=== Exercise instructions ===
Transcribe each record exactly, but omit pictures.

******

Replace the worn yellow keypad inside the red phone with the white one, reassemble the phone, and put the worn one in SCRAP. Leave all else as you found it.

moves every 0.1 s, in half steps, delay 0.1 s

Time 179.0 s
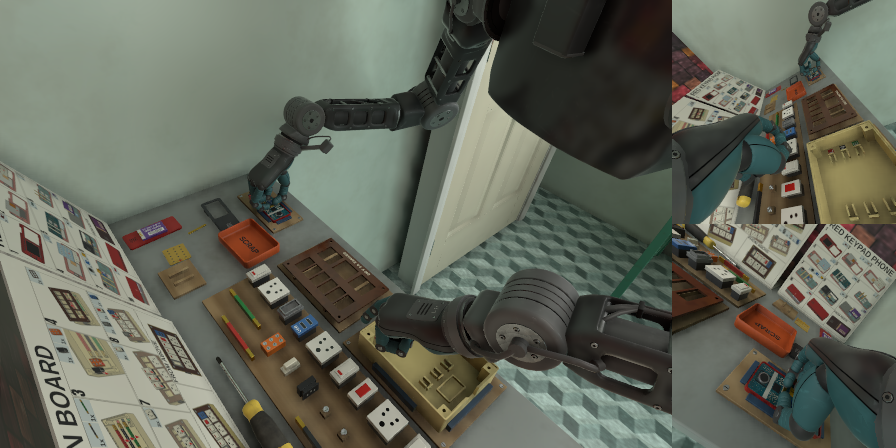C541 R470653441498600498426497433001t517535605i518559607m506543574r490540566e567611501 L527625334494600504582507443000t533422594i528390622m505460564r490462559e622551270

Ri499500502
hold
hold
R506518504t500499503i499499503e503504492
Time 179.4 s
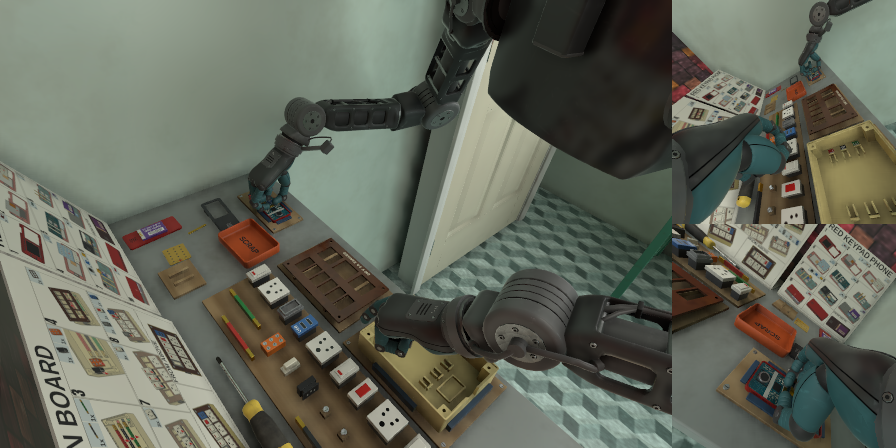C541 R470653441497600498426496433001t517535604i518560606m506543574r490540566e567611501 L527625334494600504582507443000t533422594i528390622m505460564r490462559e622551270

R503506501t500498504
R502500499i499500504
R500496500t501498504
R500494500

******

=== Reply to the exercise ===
Replace the worn yellow keypad inside the red phone with the white one, reassemble the phone, and put the worn one in SCRAP. Leave all else as you found it.

moves every 0.1 s, in half steps, delay 0.1 s

Time 179.0 s
C541 R470653441498600498426497433001t517535605i518559607m506543574r490540566e567611501 L527625334494600504582507443000t533422594i528390622m505460564r490462559e622551270

Ri499500502
hold
hold
R506518504t500499503i499499503e503504492
Time 179.4 s
C541 R470653441497600498426496433001t517535604i518560606m506543574r490540566e567611501 L527625334494600504582507443000t533422594i528390622m505460564r490462559e622551270

R503506501t500498504
R502500499i499500504
R500496500t501498504
R500494500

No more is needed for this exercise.